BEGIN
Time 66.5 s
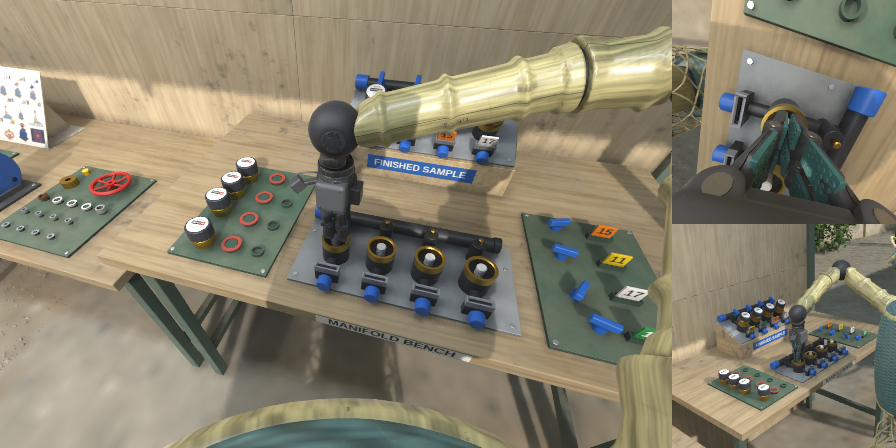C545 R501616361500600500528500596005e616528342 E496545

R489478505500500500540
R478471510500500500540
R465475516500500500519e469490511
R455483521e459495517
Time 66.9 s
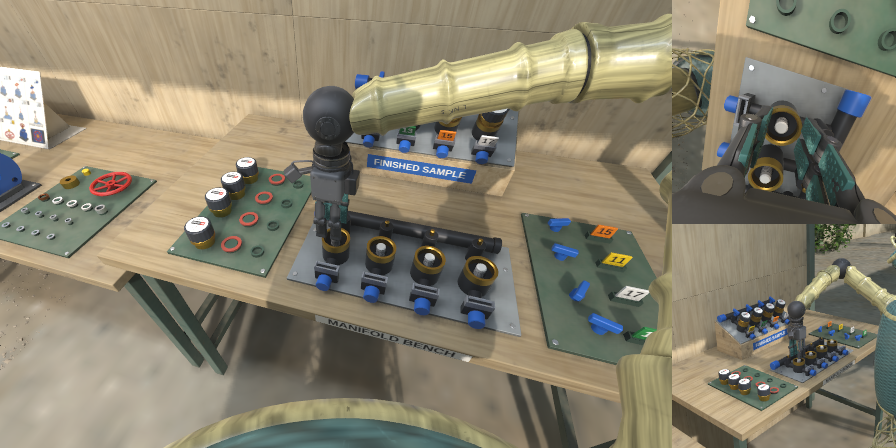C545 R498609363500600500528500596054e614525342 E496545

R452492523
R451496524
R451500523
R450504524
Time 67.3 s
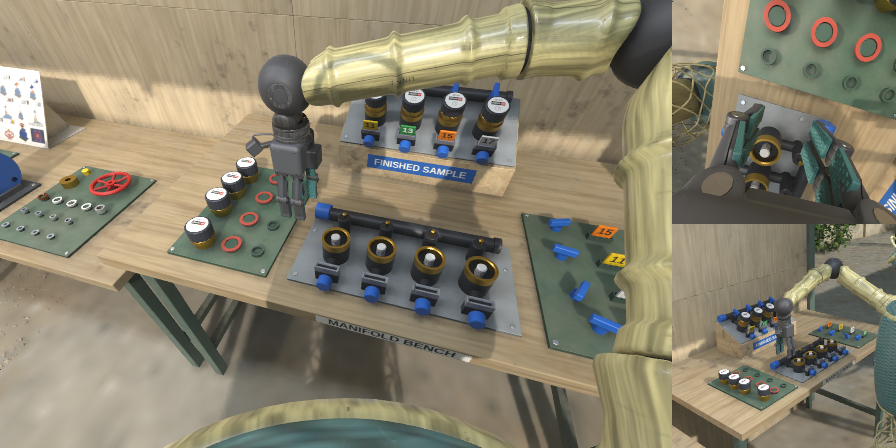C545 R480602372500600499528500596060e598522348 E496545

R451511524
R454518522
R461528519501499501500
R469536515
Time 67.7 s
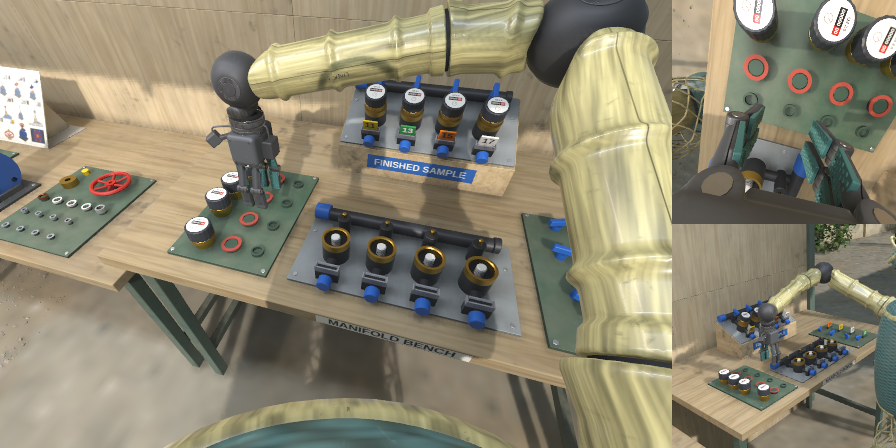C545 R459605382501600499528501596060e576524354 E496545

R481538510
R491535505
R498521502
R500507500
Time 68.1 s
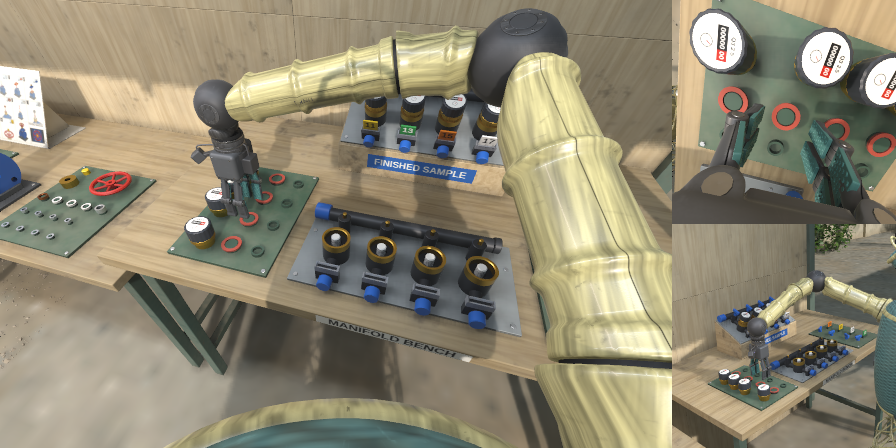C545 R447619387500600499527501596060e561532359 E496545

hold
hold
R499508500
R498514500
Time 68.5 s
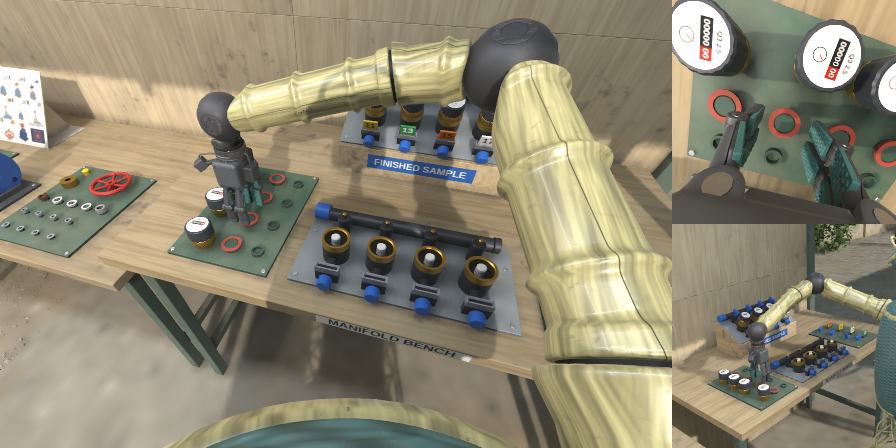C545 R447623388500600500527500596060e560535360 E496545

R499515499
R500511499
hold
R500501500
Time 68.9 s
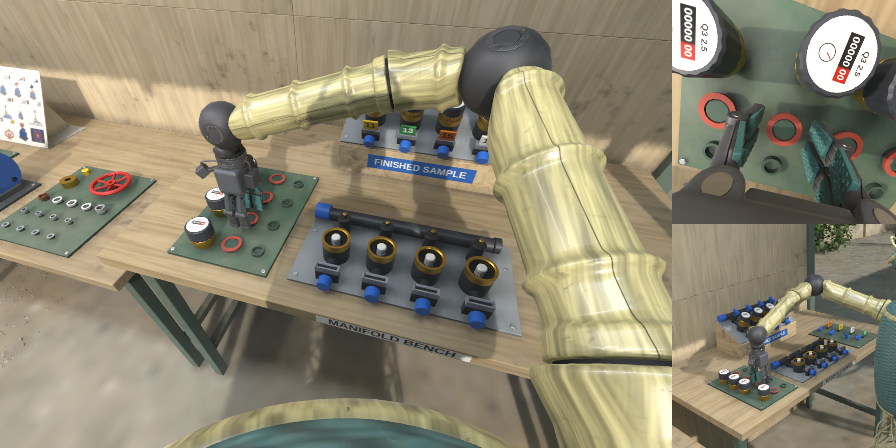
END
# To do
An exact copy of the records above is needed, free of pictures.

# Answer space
Time 66.5 s
C545 R501616361500600500528500596005e616528342 E496545

R489478505500500500540
R478471510500500500540
R465475516500500500519e469490511
R455483521e459495517
Time 66.9 s
C545 R498609363500600500528500596054e614525342 E496545

R452492523
R451496524
R451500523
R450504524
Time 67.3 s
C545 R480602372500600499528500596060e598522348 E496545

R451511524
R454518522
R461528519501499501500
R469536515
Time 67.7 s
C545 R459605382501600499528501596060e576524354 E496545

R481538510
R491535505
R498521502
R500507500
Time 68.1 s
C545 R447619387500600499527501596060e561532359 E496545

hold
hold
R499508500
R498514500
Time 68.5 s
C545 R447623388500600500527500596060e560535360 E496545

R499515499
R500511499
hold
R500501500
Time 68.9 s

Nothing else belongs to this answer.